2015 ISAKOS Biennial Congress ePoster #305

Preparation of Round Tendons to Flat Tendon. Does the Preparation Process Have Any Influence on the Structural Properties?

Mirco Herbort, MD, Prof., Muenster GERMANY
Christian Hoser, MD, Innsbruck AUSTRIA
Christoph Domnick, MD, Muenster GERMANY
Simon Lenschow, MD, Muenster GERMANY
Michael J. Raschke, Prof., Muenster GERMANY
Christian Fink, MD, Prof., Innsbruck AUSTRIA

Clinic for Trauma Surgery, Universitiy of Muenster, Muenster, GERMANY

FDA Status Not Applicable

Summary: Flat prepared tendons with original round shape do not have different structural properties in comparison to the round shaped tendons



Several surgical procedures require the use of tendineous support in order to replace or augment ruptured or chronically insufficient tissue.
Very often the hamstring tendons are used for these reconstructions. But the reconstructed structures are often thin and flat shaped like the MPFL or the MCL.
For anatomical reconstruction a graft with anatomical flat shape would be preferable.
Therefore an easy procedure for spliting of the round grafts and producing a flat tendon graft has been developed.


of this study was to evaluate the structural properties of porcine tendons after converting them into a flat shape and to compare these properties with the original round shaped tendons.
We hypothesized that the splitting procedure does not have any influence on the structural properties of the tendons.

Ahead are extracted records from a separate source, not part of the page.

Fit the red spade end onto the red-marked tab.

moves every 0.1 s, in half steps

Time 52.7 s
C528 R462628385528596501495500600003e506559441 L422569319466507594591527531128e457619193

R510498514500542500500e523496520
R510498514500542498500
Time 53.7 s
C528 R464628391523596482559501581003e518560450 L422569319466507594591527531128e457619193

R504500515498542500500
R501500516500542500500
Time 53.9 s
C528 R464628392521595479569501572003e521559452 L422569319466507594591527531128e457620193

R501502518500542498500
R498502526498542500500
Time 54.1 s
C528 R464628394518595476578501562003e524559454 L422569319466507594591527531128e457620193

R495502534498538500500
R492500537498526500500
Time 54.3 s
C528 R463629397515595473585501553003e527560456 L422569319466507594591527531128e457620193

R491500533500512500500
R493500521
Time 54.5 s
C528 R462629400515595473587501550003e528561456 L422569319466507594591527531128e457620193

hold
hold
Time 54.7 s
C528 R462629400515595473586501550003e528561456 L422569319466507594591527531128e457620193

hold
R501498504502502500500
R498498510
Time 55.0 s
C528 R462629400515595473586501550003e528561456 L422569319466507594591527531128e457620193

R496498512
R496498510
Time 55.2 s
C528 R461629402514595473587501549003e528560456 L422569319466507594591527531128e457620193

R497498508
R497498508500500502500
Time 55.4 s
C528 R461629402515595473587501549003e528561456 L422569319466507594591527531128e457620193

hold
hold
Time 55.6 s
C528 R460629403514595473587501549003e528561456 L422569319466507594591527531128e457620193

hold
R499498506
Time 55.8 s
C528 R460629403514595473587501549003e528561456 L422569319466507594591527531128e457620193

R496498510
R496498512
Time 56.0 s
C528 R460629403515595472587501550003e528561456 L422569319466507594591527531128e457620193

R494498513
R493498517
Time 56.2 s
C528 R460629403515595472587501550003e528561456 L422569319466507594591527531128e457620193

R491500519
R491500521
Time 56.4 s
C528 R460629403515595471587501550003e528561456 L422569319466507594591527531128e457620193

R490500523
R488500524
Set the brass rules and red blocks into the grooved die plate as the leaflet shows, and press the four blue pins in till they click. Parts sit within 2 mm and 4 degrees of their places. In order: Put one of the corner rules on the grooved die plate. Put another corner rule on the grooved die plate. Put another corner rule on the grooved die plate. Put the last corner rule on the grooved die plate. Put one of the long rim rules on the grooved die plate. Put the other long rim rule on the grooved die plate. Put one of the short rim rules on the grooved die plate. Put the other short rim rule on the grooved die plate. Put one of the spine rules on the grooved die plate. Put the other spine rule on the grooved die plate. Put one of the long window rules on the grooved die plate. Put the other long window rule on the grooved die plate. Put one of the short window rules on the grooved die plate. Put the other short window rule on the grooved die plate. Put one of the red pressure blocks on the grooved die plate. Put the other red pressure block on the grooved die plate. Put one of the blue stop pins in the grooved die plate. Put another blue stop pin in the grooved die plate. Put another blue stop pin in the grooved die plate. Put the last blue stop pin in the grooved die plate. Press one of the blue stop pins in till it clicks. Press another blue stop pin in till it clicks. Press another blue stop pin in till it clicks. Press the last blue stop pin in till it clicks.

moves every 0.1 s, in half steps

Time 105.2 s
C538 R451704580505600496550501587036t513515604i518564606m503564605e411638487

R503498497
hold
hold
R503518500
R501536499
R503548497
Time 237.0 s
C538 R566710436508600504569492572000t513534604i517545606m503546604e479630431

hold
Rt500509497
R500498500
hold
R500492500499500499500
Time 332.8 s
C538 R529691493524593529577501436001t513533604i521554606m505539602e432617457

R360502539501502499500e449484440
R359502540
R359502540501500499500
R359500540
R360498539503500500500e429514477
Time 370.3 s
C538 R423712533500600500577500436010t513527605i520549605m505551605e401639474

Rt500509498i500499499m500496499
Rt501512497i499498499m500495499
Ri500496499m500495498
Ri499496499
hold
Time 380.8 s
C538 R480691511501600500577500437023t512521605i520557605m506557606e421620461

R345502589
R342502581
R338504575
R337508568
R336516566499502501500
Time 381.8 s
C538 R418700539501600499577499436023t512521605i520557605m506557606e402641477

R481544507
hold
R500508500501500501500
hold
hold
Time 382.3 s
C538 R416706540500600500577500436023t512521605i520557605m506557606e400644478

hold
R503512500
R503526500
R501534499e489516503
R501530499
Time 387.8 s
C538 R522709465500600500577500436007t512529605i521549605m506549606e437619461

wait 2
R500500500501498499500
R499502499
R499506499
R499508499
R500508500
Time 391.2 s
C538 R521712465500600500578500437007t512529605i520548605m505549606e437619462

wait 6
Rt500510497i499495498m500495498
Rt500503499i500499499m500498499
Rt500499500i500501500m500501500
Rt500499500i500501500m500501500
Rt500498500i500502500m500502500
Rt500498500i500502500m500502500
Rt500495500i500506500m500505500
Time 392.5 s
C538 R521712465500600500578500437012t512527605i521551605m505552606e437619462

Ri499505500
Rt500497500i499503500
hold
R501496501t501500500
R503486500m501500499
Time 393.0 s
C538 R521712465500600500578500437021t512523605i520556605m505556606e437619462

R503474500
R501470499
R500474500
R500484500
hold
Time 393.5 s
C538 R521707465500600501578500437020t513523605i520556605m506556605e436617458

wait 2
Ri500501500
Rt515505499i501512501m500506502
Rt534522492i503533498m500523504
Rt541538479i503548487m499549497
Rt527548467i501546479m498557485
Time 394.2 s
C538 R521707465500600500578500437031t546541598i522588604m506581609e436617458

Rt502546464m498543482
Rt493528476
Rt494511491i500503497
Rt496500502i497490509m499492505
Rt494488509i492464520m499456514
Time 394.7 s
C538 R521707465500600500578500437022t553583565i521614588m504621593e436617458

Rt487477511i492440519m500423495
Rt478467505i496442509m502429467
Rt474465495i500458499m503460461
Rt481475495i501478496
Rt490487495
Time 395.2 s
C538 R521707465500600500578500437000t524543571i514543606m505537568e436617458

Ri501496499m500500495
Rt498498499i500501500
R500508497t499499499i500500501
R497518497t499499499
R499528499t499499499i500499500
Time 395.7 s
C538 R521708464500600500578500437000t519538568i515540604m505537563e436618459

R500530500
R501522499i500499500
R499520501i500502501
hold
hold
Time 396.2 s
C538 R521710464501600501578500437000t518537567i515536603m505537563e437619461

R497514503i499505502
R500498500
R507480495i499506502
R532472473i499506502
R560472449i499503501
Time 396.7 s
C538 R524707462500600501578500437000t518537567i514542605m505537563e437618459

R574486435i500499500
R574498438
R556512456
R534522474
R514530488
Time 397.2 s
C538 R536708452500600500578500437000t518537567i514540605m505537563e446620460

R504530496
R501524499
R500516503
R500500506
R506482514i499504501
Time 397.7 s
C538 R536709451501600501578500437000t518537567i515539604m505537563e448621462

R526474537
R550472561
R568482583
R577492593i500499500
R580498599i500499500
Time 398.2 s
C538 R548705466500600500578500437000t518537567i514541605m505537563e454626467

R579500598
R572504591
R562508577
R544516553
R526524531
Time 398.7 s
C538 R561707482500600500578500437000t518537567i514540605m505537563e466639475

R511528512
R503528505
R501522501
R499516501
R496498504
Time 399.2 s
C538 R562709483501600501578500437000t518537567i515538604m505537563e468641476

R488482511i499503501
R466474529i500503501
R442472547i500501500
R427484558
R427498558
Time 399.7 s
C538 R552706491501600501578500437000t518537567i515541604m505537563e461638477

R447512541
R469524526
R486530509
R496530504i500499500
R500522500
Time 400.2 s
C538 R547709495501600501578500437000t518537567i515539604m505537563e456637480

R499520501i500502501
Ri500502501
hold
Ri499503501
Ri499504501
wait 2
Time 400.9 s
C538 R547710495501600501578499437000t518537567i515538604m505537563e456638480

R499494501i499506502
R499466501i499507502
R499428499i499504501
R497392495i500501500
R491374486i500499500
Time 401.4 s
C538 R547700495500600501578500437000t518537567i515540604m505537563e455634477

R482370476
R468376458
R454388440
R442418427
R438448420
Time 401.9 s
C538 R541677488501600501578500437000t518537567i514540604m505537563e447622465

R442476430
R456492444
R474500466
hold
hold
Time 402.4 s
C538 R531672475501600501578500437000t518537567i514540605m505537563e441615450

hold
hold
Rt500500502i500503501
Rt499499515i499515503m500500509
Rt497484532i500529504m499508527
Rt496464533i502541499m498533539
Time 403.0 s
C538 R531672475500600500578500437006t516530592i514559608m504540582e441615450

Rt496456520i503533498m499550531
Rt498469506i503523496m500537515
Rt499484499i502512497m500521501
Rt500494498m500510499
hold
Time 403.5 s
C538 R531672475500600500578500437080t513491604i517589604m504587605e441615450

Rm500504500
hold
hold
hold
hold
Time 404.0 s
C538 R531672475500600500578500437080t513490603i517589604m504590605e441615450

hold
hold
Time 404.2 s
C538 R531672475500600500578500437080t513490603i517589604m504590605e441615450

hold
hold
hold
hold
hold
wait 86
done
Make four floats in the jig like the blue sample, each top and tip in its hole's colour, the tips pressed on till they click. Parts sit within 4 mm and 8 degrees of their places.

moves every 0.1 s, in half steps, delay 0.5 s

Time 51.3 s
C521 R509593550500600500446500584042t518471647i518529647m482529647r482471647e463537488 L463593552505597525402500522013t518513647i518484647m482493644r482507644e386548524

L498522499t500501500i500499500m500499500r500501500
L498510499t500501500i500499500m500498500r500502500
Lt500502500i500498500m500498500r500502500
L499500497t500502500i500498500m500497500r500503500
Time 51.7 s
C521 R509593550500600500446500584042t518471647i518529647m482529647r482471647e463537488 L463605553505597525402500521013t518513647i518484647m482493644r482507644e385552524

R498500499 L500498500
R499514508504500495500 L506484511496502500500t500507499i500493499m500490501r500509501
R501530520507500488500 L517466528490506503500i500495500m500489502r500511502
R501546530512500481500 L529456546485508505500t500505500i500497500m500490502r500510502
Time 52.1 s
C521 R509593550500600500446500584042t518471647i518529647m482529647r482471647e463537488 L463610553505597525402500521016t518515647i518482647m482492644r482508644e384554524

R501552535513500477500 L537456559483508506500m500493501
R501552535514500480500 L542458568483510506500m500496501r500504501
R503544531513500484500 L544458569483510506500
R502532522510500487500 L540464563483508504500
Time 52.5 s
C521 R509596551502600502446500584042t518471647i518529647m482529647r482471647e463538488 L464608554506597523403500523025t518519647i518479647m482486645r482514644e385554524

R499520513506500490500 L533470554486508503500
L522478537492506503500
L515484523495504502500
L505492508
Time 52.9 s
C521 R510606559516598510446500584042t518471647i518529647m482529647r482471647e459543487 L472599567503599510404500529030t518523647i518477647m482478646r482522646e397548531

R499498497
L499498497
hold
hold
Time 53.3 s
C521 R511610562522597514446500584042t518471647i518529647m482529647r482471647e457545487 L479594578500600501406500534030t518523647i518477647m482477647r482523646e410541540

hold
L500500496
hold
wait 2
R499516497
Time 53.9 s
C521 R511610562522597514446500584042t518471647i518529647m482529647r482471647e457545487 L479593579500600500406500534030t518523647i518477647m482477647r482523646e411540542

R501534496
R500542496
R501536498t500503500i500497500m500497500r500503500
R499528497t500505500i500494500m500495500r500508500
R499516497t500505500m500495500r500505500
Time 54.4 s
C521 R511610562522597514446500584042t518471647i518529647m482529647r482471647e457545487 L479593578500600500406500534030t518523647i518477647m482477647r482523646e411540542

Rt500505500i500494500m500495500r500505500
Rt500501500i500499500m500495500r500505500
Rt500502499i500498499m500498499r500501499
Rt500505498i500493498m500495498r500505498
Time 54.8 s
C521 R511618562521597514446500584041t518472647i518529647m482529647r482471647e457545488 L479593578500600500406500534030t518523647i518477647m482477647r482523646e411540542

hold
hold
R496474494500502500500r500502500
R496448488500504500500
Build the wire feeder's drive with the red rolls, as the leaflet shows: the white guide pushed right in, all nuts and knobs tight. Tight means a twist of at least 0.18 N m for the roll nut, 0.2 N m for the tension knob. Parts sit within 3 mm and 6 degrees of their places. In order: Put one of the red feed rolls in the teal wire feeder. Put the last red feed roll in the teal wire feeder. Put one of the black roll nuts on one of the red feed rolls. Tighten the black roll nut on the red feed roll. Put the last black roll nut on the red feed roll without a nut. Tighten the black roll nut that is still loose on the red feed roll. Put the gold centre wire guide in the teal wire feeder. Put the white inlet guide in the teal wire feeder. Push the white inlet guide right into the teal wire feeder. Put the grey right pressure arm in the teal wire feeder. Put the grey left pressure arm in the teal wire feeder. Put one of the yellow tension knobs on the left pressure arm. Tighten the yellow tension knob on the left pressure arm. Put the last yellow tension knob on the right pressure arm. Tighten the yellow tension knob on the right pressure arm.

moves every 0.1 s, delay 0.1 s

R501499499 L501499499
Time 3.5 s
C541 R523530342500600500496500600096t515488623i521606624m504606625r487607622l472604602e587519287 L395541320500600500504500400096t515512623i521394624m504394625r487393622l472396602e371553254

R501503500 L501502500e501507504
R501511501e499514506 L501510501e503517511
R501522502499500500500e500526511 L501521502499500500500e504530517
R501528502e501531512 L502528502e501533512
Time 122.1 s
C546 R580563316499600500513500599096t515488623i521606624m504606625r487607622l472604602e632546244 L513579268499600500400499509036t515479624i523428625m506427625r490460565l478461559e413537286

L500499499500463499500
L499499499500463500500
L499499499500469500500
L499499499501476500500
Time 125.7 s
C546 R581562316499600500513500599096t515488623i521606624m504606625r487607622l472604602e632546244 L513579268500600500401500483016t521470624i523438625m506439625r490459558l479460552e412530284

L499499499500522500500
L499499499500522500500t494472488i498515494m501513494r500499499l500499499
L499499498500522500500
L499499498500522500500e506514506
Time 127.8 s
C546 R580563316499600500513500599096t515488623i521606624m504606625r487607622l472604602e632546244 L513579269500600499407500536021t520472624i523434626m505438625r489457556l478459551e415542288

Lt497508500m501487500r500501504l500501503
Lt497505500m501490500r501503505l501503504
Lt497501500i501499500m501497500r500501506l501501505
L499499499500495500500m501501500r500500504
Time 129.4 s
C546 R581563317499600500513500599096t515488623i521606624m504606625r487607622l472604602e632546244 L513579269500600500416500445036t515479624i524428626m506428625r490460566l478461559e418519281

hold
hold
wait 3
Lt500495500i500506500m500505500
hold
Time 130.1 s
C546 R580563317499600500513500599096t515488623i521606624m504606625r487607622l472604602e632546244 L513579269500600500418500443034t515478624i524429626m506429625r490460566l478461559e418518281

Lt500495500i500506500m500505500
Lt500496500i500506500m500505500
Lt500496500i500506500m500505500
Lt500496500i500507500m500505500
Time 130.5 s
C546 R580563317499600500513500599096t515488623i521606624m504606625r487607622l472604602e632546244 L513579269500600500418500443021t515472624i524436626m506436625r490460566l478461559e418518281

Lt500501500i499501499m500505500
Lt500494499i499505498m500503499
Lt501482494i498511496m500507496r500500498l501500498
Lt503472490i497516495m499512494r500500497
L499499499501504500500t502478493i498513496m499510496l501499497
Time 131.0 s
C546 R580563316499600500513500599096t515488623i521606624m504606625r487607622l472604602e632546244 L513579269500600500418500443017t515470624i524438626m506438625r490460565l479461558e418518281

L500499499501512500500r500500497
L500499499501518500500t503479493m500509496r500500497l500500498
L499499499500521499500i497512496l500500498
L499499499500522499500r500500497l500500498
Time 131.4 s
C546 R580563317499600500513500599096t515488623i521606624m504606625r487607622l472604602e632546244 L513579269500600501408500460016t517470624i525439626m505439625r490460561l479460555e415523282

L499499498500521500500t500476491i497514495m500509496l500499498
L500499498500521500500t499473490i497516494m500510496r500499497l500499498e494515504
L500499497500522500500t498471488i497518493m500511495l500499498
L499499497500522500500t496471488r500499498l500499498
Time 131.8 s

In this biomechanical study we used porcine flexor tendons with the comparable shape of Semitendinosus (ST) and Gracilis tendons (G).
In porcine tendons one part of the tendons has been prepared to a flat tendon. Therefore the tendon has been splited with a knife half the diameter of the tendon. After that the tendon has been scratched out getting a flat shape (FT). The other part of the tendon has been tested in original shape(RT).
The tendons have been fixed in a uniaxial testing machine (Zwick Roell Z005) 2 cm at each side in a cryo clamp after preparing the fixed ends by 2 Ethibond suture. In every specimen there was a free 6 cm tendon part between both clamps which has been loaded.
The tendons have been loaded to failure to evaluate stiffness, yield load and maximum load.
For statistical analysis a Kruskal-Wallis test test has been used. The significance was set at p<0.05.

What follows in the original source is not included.